The guy scowls. “I only deal with you and these two.” He points to Monkey and Colt. “No one said anythin’ ’bout a new guy.”
Loco places a hand on his gun. Not subtly.
“Are we gonna have a problem?” Loco looks the Latino directly in his eyes.
He doesn’t need to say more. The guy turns a knob on a safe. Reaches inside. Pulls out a bag.
“Tuesday at four. Everythin’ is inside,” he says, standing.
Meeting’s over.
“Nice doin’ business with you,” Loco says, grin cocky.
We leave. If I blinked, I might have missed the entire exchange. I’m not sure if that was a run. Thought I wouldn’t go on those for a while. Maybe we were just picking up something. Like to-go food. In and out.
I have no clue what’s in the bag that Loco has tucked underneath his shirt.
“Let’s split,” Loco says, leading the way back to the car.
He and Colt get lost in a mass of bodies ahead of me and Monkey.
“What’s in the bag?” I ask Monkey.
I don’t know if I’m allowed to ask these things, but now is as good a time as ever to find out.
Monkey keeps his voice low. “Gun and cash.”
I work over the possibilities in my head.
“So,” I say, “the guy back there delivers info and things that MS-13 needs.”
Monkey nods.
“Is he in the gang?”
“He’s a middleman,” Monkey clarifies. “He has connections to someone higher up. Someone who doesn’t go to the warehouse.”
“El Asesino gets orders sometimes, too, right?”
We reach the end of the sidewalk. Start making our way across the street to the parking lot.
“Sí,” Monkey replies. “We mostly get orders from El Asesino and Jorge back there. Higher leaders like to stay private. They mostly reach us through other memb
ers. We carry out their plans. They deal in bigger things.”
I need to know these bigger things.
“Like?”
“Like major shipments of goods. Like million-dollar transactions. That sort of thing.”
We’re almost to the car.
“That’s all for now.” Monkey’s face is neutral. Like he didn’t just share info with me. Which makes me think that maybe he wasn’t supposed to.
“Thanks,” I whisper.
Loco’s already in the car, engine running. I hop in the back of the El Camino with Monkey since Colt and Loco are up front.

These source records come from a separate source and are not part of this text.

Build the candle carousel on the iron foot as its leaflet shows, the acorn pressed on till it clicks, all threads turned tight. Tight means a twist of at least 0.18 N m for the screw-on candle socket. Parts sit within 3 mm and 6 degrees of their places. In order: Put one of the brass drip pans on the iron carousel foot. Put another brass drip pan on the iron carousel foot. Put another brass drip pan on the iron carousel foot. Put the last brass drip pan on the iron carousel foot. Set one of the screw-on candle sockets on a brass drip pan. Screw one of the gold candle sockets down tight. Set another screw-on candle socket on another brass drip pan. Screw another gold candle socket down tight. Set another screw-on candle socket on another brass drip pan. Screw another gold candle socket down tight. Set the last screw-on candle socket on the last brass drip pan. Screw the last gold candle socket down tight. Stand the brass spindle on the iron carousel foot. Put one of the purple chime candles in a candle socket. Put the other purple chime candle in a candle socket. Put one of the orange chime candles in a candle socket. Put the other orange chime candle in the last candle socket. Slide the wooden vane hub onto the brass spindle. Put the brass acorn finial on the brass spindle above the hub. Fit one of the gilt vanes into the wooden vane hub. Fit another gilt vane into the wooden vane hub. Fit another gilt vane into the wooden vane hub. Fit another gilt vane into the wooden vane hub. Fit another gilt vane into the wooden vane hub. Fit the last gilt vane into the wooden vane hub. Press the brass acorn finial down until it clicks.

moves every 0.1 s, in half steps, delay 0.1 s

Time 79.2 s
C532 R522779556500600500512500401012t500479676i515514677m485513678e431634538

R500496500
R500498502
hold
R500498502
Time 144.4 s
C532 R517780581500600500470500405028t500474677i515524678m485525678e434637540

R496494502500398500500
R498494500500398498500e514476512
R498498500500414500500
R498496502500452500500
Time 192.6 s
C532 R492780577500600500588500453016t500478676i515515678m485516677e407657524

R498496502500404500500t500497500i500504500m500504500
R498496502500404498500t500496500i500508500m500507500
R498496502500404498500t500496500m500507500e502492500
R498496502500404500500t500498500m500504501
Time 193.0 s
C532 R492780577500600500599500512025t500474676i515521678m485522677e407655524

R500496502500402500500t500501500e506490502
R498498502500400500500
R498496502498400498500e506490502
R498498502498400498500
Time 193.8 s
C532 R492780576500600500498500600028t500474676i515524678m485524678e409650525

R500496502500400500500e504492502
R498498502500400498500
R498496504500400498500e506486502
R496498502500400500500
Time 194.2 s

“One more thing,” Monkey says as we ride.
Loud music. No one to hear him but me.
“Watch out for Loco, okay?” Monkey glances at the front of the car. Loco and Colt are laughing about something. “He’ll smile in your face.”
Monkey’s next words send a chill down my spine.
“And shoot you in the back.”
31
melissa
Working at the beach is much more distracting with Javier here. He watches me walk to my tables. His face is limestone. I wouldn’t know that he’s grinning if it weren’t for the tiniest lift of his lips. A lopsided smile that doesn’t even look like a smile. That mostly looks like he’s caught in deep thought.
But I know better.
“What’s funny?” I ask.
I pass by him between running drinks. Javier grins his almost smile.
“What are you not telling me?”
A secret joke that I have no part in.
“Nada, mami.”
I don’t believe Javier. I think he showed up right as my shift is ending for a reason. I think he knows exactly what’s going on. And I think that Brock knows, too.
I glance at Brock. He is not nearly as good at hiding his smile. He is passing out drinks and constantly looking over at me.
I walk away from Javier. Approach Brock.
“Spill,” I say.
Because he knows what’s going on. It’s written in his face.
“No way,” he says, smiling wider. “And your shift is over.”
“Since when have you rushed me out of here?”
Brock normally appreciates any extra time I put in. I’m one of his best servers.